For the first real run against a low-risk ticket:

  1. Pick a small ticket (docs fix, small refactor, no external deps).
  2. Set dispatch mode in .catalyst/config.json:
    { "catalyst": { "orchestration": { "dispatchMode": "phase-agents" } } }
  3. Verify session_metrics populates with a single test session before committing to a full run. The orchestrator’s monitor loop calls update-dashboard.sh --roll-usage on every wake-up, which sweeps both workers/<TICKET>.json (legacy) and workers/<TICKET>/phase-<NAME>.json (phase-agents) and writes through to signal + state + DB. If cost_usd is still 0 after a phase reaches status: "done", check ${ORCH_DIR}/.roll-usage.logbg-state-missing or jsonl-missing action codes point at a stale or relocated ~/.claude/jobs/<bg>/state.json; extract-failed points at the extract-cost-from-jsonl.sh script. You can manually flush a single phase with orchestrate-roll-usage.sh --orch <orch-id> --ticket <TICKET> --phase <NAME> -v to validate the data path independently.

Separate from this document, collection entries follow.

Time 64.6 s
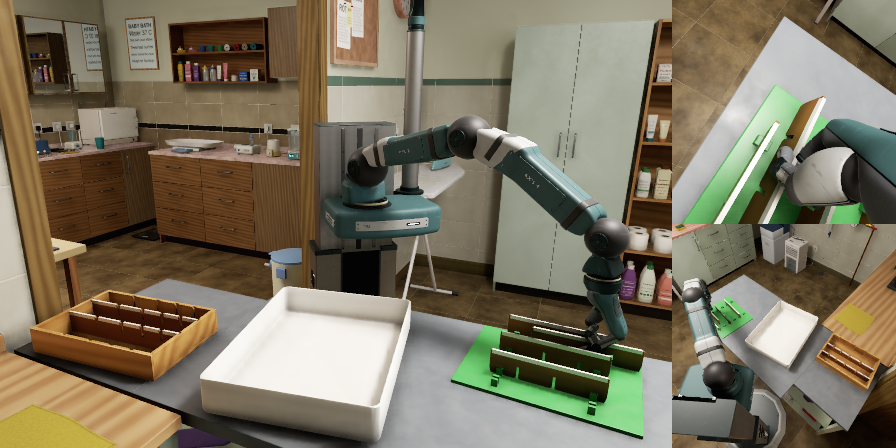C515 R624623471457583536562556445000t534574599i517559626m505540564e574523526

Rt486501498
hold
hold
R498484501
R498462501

  4. Dispatch the orchestrator:
    Terminal window
    /catalyst-dev:orchestrate <TICKET> --auto-merge --max-parallel 1
  5. Watch the HUD through to merge. Expect 9 phase.<name>.complete.<TICKET> events in catalyst-events tail.
  6. Pull cost data via the SQL query above. Compare per-phase numbers to the projection table; deltas >1.5× warrant tightening the relevant phase’s turn cap or trimming its system prompt.